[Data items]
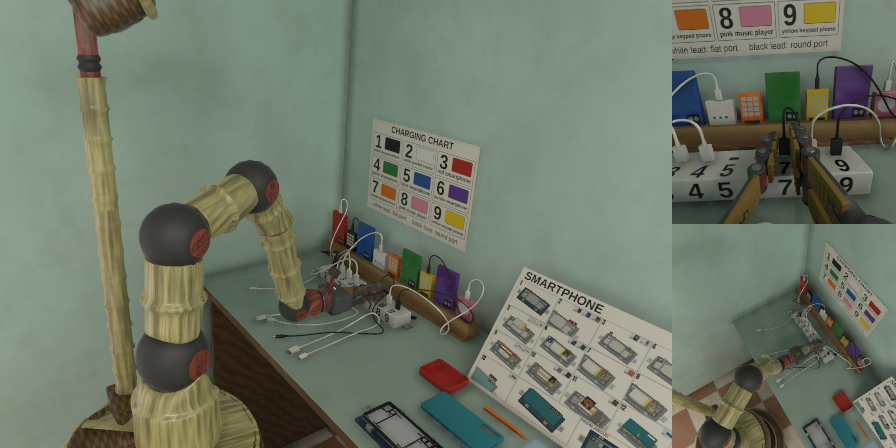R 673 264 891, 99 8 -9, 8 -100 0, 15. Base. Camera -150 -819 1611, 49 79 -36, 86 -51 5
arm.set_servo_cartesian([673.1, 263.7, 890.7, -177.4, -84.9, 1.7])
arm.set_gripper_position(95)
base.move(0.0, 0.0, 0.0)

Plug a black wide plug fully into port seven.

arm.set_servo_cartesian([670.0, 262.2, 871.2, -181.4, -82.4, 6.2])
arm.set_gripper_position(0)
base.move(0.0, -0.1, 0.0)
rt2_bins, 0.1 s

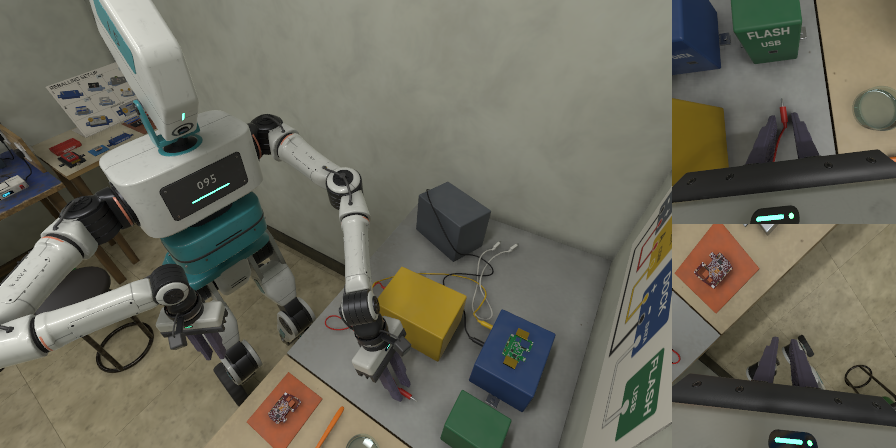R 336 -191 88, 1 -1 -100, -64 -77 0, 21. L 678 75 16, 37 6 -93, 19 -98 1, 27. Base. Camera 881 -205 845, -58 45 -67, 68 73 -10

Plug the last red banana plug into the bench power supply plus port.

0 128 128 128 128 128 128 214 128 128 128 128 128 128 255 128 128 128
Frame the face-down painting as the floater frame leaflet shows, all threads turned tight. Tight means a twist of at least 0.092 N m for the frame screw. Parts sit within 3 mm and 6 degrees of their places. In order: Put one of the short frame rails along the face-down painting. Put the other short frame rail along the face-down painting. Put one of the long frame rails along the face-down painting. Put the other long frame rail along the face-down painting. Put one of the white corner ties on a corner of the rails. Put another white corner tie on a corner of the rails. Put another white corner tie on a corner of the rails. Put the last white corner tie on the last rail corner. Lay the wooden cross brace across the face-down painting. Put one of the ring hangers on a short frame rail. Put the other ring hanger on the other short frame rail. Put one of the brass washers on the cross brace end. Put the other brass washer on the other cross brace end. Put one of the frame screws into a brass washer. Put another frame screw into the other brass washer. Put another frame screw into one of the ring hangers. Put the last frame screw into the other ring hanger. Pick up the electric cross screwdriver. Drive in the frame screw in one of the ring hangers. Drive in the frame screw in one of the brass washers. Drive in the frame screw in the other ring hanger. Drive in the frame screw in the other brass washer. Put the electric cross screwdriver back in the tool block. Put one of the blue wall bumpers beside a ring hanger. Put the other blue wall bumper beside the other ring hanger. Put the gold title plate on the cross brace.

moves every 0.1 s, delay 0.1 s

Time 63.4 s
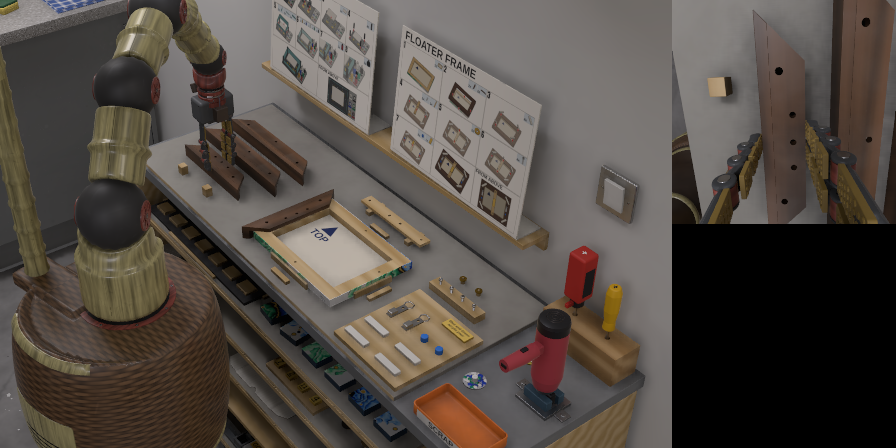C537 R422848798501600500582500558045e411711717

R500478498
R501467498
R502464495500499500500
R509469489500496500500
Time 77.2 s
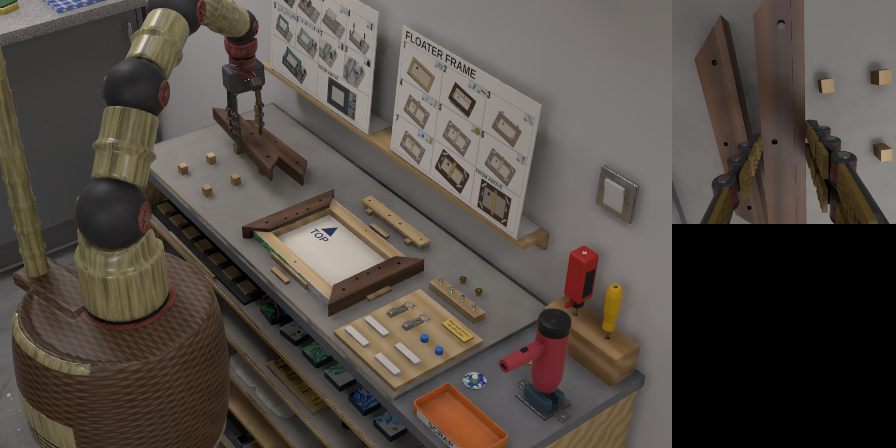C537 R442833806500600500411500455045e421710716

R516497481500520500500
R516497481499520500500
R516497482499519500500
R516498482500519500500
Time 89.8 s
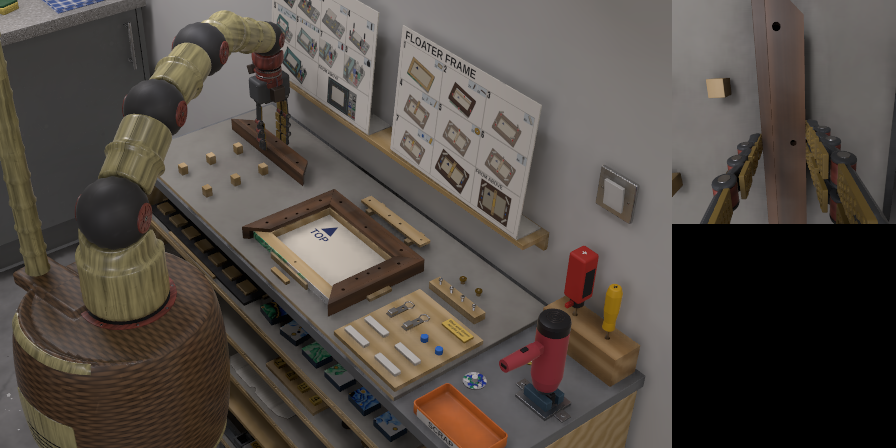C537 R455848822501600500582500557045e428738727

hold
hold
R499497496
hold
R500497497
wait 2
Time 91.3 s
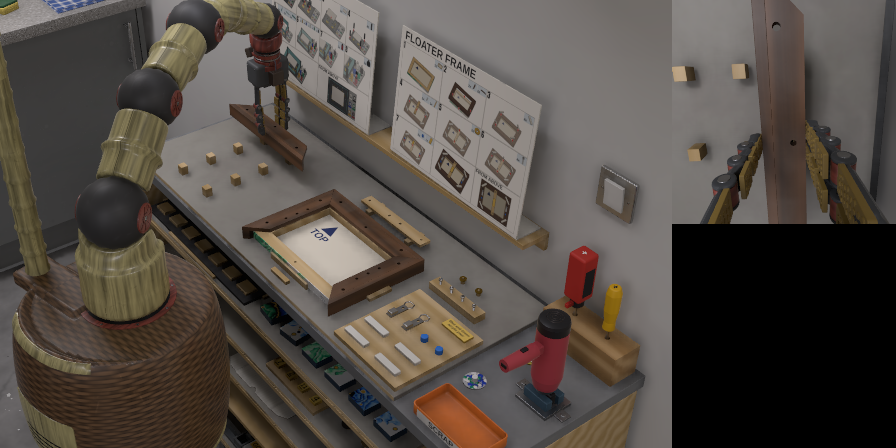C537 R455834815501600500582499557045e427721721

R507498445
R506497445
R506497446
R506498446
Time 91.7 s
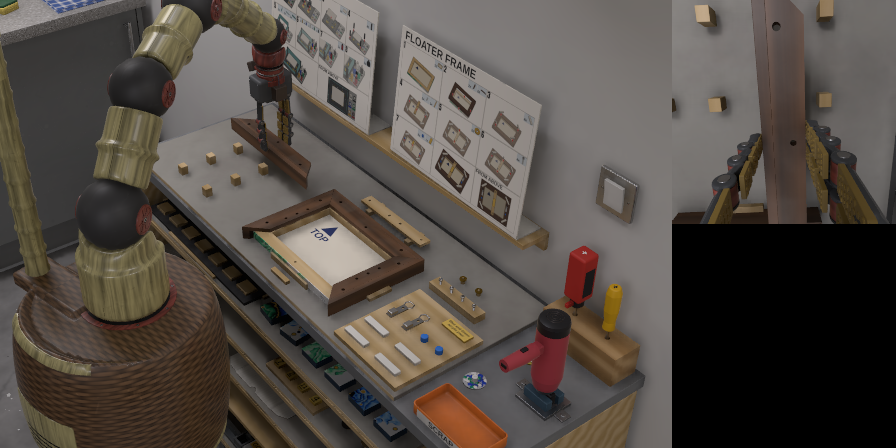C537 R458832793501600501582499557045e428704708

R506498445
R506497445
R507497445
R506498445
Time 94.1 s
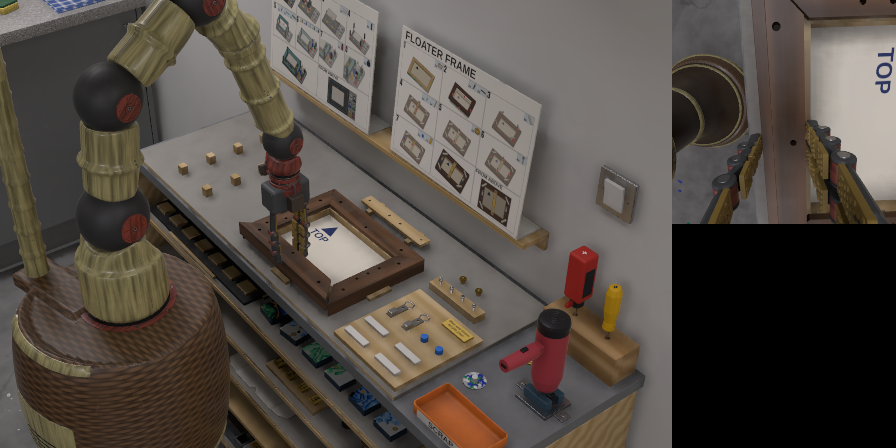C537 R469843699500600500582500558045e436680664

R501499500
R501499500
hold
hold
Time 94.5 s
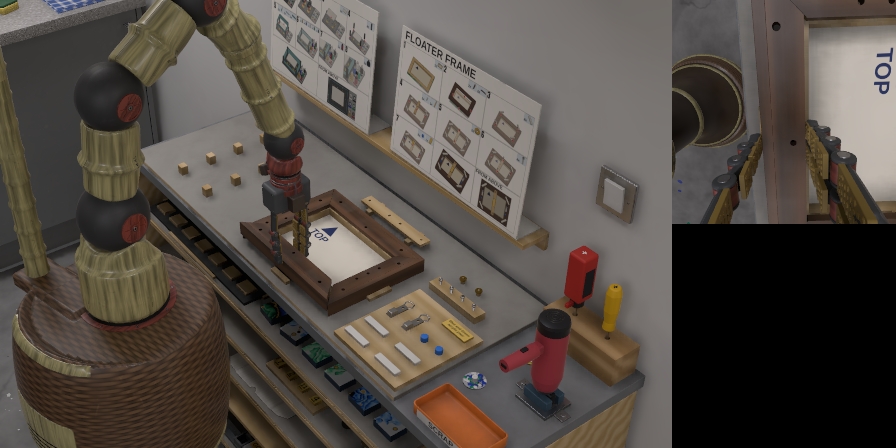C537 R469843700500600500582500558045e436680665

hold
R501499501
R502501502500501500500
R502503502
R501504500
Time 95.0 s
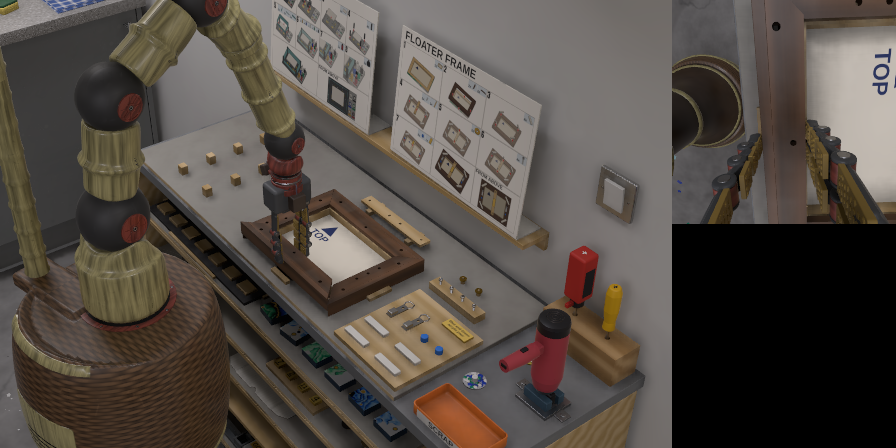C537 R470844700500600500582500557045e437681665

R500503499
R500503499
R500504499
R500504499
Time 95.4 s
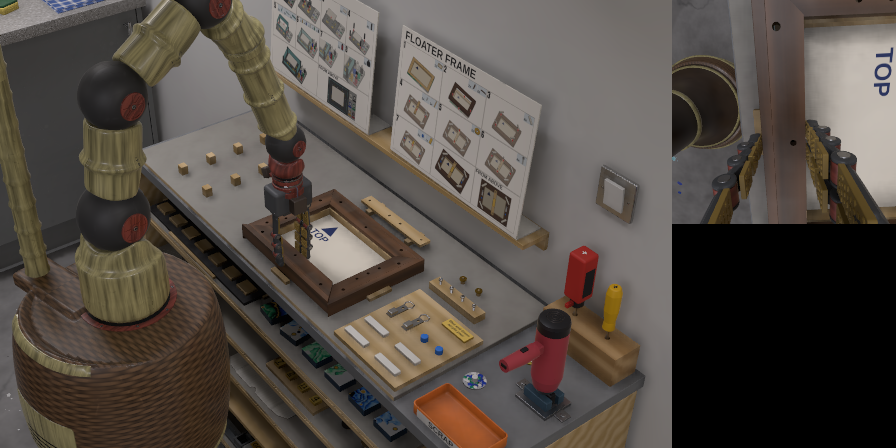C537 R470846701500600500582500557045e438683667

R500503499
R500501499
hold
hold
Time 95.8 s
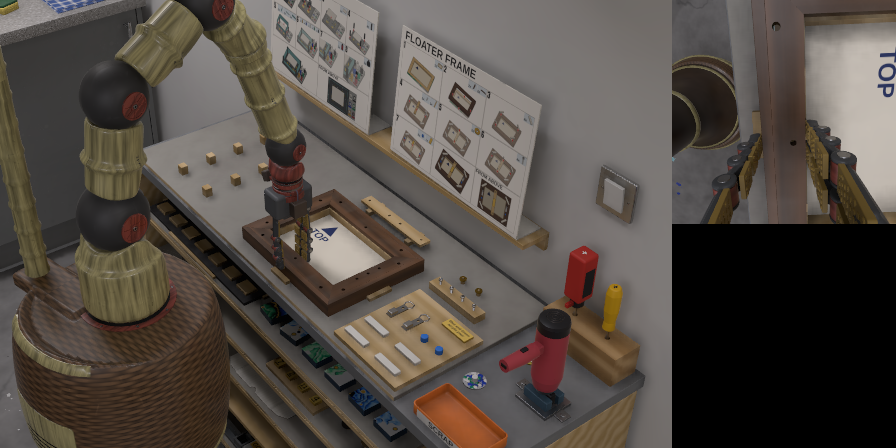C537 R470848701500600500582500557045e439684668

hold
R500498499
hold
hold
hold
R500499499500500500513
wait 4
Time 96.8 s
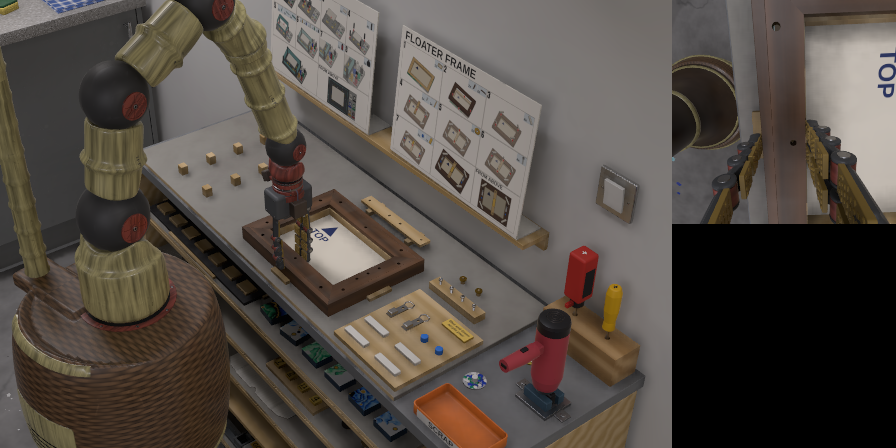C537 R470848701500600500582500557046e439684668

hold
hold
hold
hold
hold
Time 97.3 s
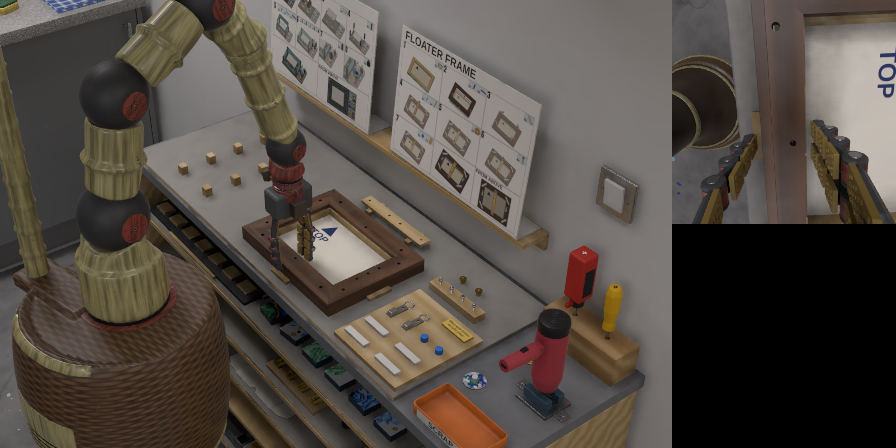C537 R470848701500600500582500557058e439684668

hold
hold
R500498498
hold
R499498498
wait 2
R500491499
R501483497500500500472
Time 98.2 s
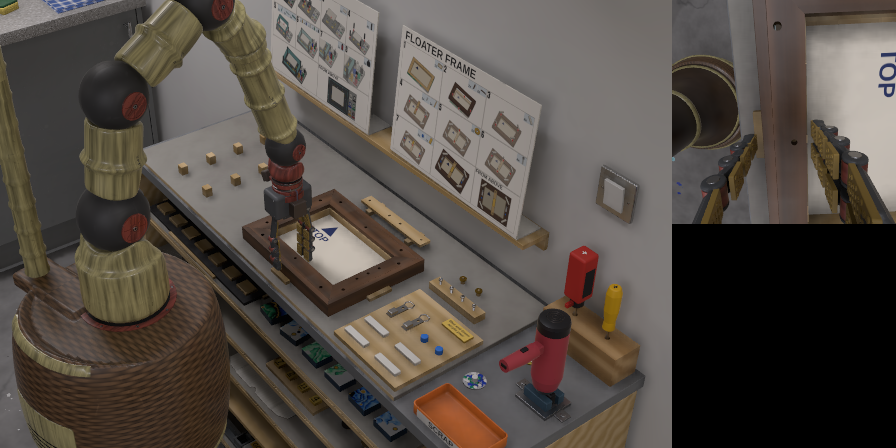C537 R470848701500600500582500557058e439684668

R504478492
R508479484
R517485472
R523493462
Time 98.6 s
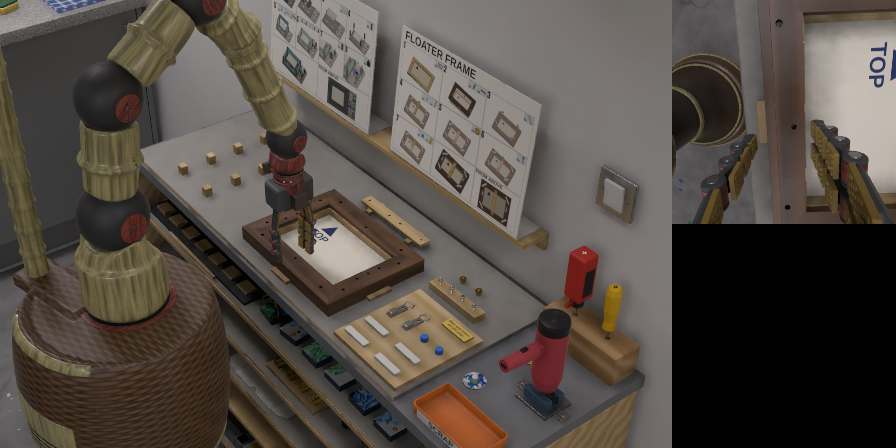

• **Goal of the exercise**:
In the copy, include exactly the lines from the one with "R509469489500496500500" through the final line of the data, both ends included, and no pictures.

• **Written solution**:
R509469489500496500500
Time 77.2 s
C537 R442833806500600500411500455045e421710716

R516497481500520500500
R516497481499520500500
R516497482499519500500
R516498482500519500500
Time 89.8 s
C537 R455848822501600500582500557045e428738727

hold
hold
R499497496
hold
R500497497
wait 2
Time 91.3 s
C537 R455834815501600500582499557045e427721721

R507498445
R506497445
R506497446
R506498446
Time 91.7 s
C537 R458832793501600501582499557045e428704708

R506498445
R506497445
R507497445
R506498445
Time 94.1 s
C537 R469843699500600500582500558045e436680664

R501499500
R501499500
hold
hold
Time 94.5 s
C537 R469843700500600500582500558045e436680665

hold
R501499501
R502501502500501500500
R502503502
R501504500
Time 95.0 s
C537 R470844700500600500582500557045e437681665

R500503499
R500503499
R500504499
R500504499
Time 95.4 s
C537 R470846701500600500582500557045e438683667

R500503499
R500501499
hold
hold
Time 95.8 s
C537 R470848701500600500582500557045e439684668

hold
R500498499
hold
hold
hold
R500499499500500500513
wait 4
Time 96.8 s
C537 R470848701500600500582500557046e439684668

hold
hold
hold
hold
hold
Time 97.3 s
C537 R470848701500600500582500557058e439684668

hold
hold
R500498498
hold
R499498498
wait 2
R500491499
R501483497500500500472
Time 98.2 s
C537 R470848701500600500582500557058e439684668

R504478492
R508479484
R517485472
R523493462
Time 98.6 s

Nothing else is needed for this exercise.